The same is true about adding “sexual orientation” to Title VII, the legal issue debated in Zarda and Bostock, two cases the Supreme Court also decided in the same opinion. Again, Congress has repeatedly rejected adding that classification to Title VII, as this was clearly not what Congress meant by “sex” when it passed Title VII either.

This very point was recognized earlier in Zarda’s litigation by Judge Gerard Lynch, an Obama appointee on the U.S. Court of Appeals for the 2nd Circuit. Lynch supports adding at least one LGBT classification to Title VII as a matter of policy. Yet he did not interpret the law that way, saying: “I would be [very] pleased to awake to learn that Congress had secretly passed such legislation more than a half century ago—until I actually woke up. … Because we all know that Congress did no such thing.”
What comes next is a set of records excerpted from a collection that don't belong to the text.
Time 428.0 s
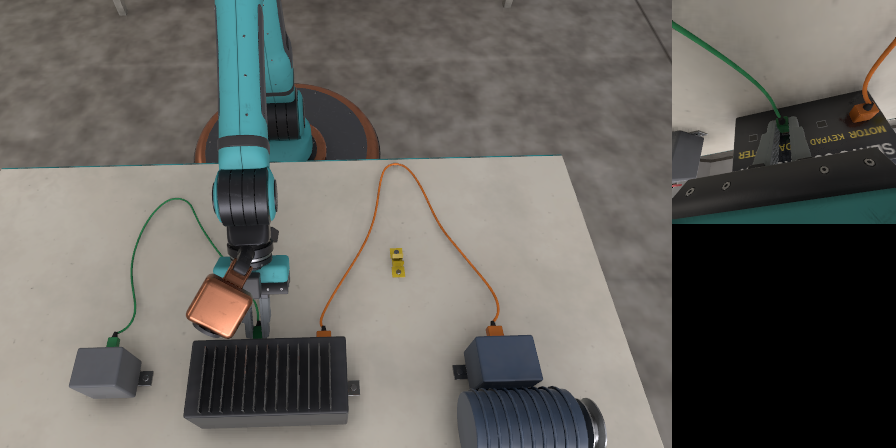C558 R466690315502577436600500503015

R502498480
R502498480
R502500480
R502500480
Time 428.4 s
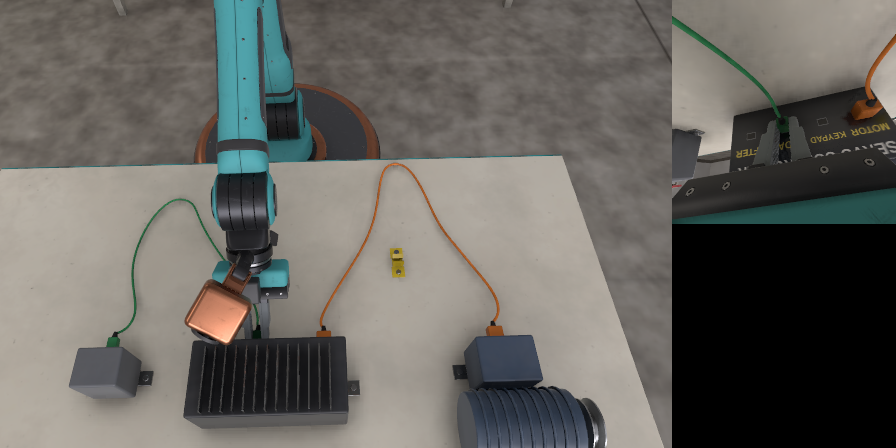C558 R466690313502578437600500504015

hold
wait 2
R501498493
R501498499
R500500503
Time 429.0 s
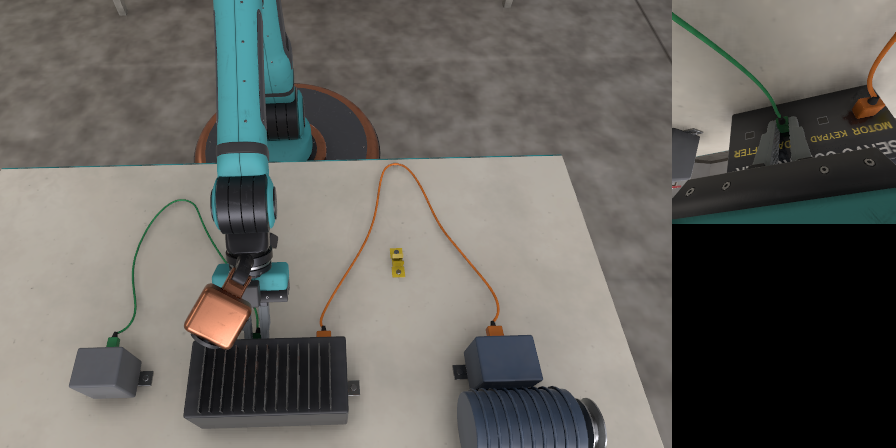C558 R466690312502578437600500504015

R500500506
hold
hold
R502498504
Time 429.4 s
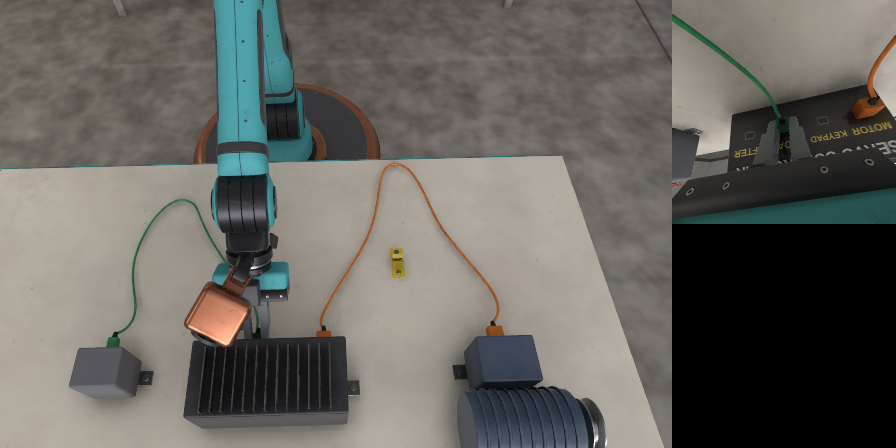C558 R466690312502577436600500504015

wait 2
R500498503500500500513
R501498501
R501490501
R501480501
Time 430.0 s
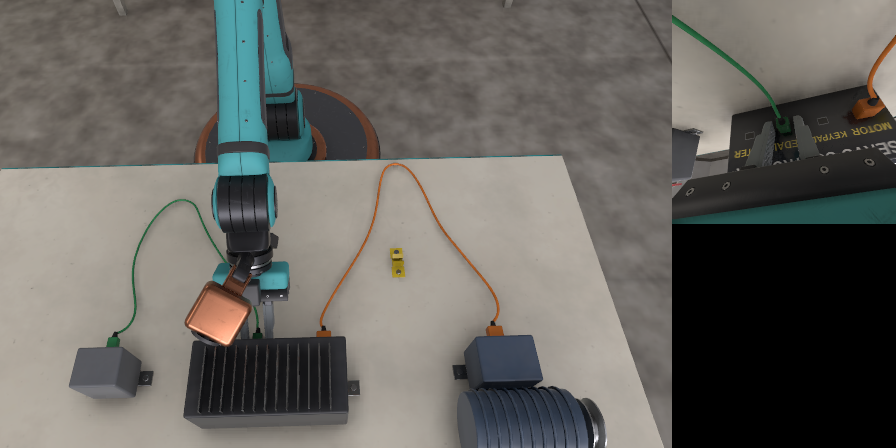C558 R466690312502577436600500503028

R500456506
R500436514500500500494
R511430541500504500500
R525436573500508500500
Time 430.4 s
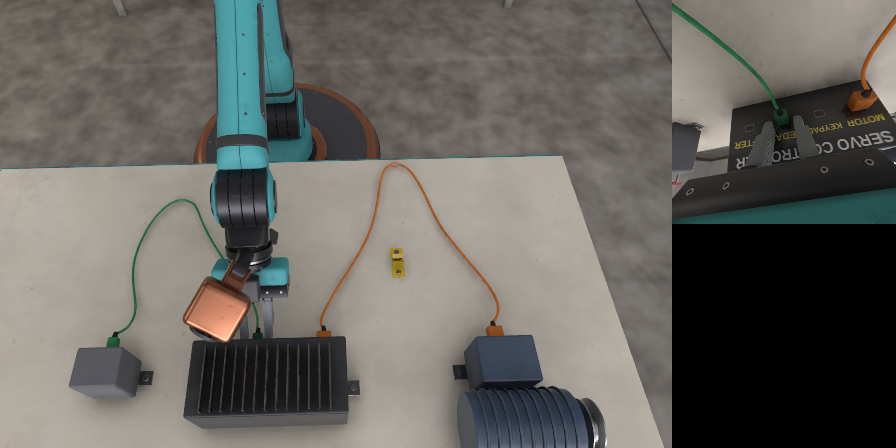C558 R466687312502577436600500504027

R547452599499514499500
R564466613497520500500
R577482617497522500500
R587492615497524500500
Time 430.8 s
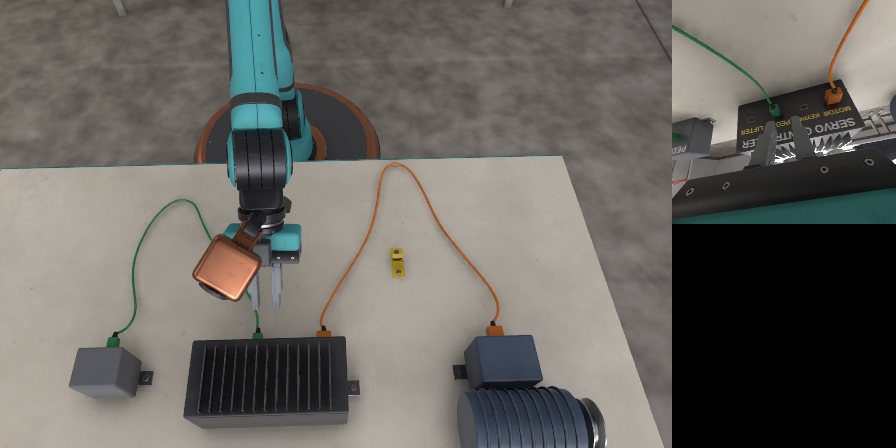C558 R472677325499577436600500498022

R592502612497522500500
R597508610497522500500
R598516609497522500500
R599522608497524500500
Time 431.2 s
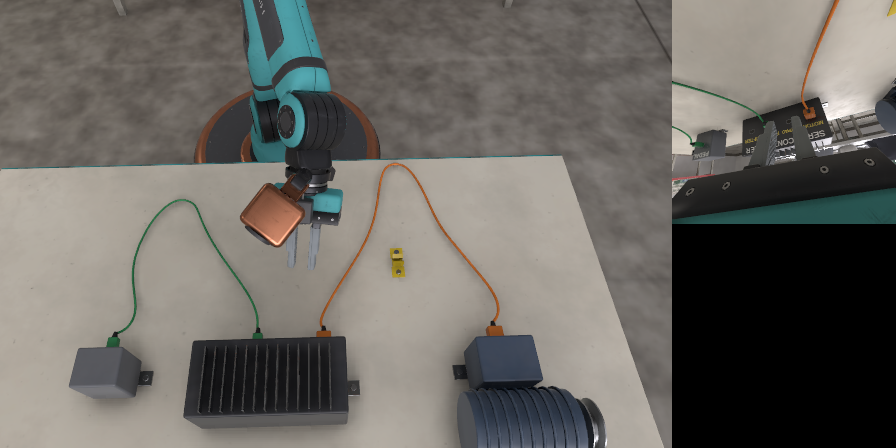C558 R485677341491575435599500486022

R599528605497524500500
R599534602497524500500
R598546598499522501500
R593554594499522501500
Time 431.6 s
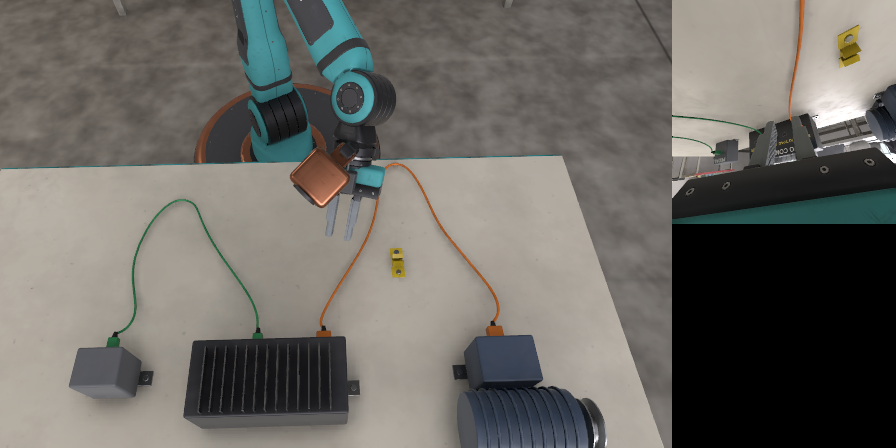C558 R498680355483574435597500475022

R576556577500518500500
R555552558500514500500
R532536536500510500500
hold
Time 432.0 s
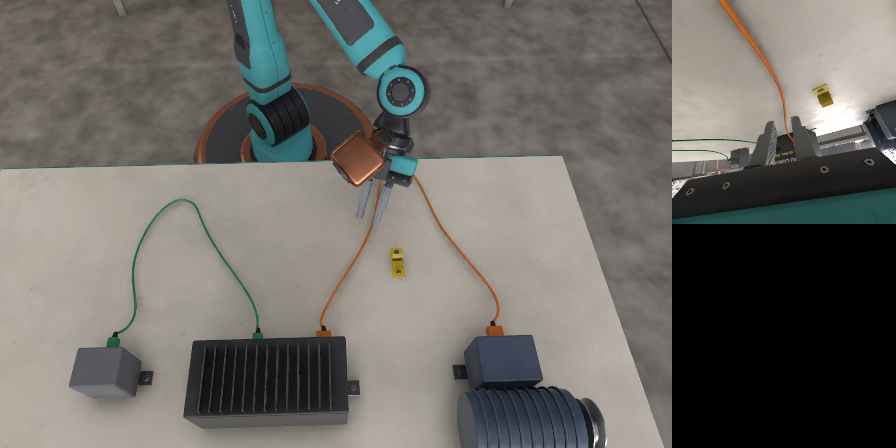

Lynch rightly followed the law’s original public meaning and respected our separation of powers. Yet in Monday’s 6-3 decision, the Supreme Court did not.

Further, the opinion, which raises more questions than it answers, will result in numerous disputes between lower courts on the meaning of “sex” in other laws.

If Congress had chosen to make gender identity a protected status, legislators would have at least had the opportunity to carefully tailor such a law to ensure it did not hurt other interests, such as fairness in women’s sports, religious freedom, freedom of speech, and more. But instead, the Supreme Court redefined “sex” in the courtroom where these nuances cannot be addressed, and lower courts are left to guess on the many important legal questions that result.

The one bright spot is that the majority’s opinion left open the possibility that the high court will still protect religious convictions and liberty. Disagreement about what it means to be male and female, or about what marriage means, is true diversity — not discrimination. The Supreme Court has previously recognized that the Constitution protects and defends that diversity.

In delivering the opinion of the court, Justice Neil Gorsuch said such questions were “for future cases.” Hopefully, in those future cases, our constitutional order will be preserved, we will be able to rely on the law as Congress wrote it, and the diversity of all will be protected and upheld.